Killing Joke’s self-titled debut album was released in 1980, influenced by their peers including Adam Ant and Public Image Ltd.

Coleman and Walker were the only constant members of Killing Joke, seeing the band through a relocation to Iceland (Coleman was concerned about the apocalypse) and their dumping by Virgin Records after the release of 1988’s Outside the Gate.

They went on to release Pandemonium, one of the biggest albums of their career, in 1994. This also marked the return of Youth, replacing Paul Raven on bass, after choosing to stay in England while Walker and Ferguson joined Coleman in Iceland.

 (Daniel DeSlover/ZUMA Wire/Shutterstock)
(Daniel DeSlover/ZUMA Wire/Shutterstock)

Walker often complained about the quality of British bands, claiming that US artists were putting them to shame. However, he was perhaps more disgruntled by the row that erupted over allegations that Kurt Cobain had ripped off the riff from their single “Eighties” for Nirvana’s 1992 song, “Come As You Are”.

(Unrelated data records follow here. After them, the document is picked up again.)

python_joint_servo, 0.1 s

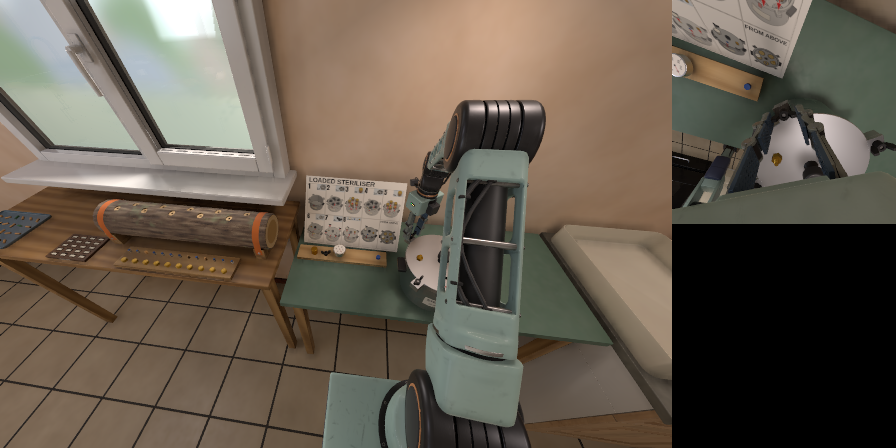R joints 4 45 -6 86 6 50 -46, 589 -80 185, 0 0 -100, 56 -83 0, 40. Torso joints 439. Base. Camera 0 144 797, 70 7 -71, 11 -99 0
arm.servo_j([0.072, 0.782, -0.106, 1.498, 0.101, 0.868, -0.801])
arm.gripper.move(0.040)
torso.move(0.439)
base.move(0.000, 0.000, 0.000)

“We are very pissed off about that, but it’s obvious to everyone,” he told Guitarist magazine in 1994. “We had two separate musicologists’ reports saying it was; our publisher sent their publisher a letter saying it was and they went, Boo, never heard of ya! But the hysterical thing about Nirvana saying they’d never heard of us was that they’d already sent us a Christmas card!”

Any discussion of a potential lawsuit was dropped after Cobain’s death in April 1994. But it was still a surprise when Nirvana drummer and Foo Fighters frontman Dave Grohl – a fan of Killing Joke since he was 14 years old – played on their self-titled 2003 album.

Walker is survived by his wife, Ginny Kiraly-Walker, and their son, Atticus.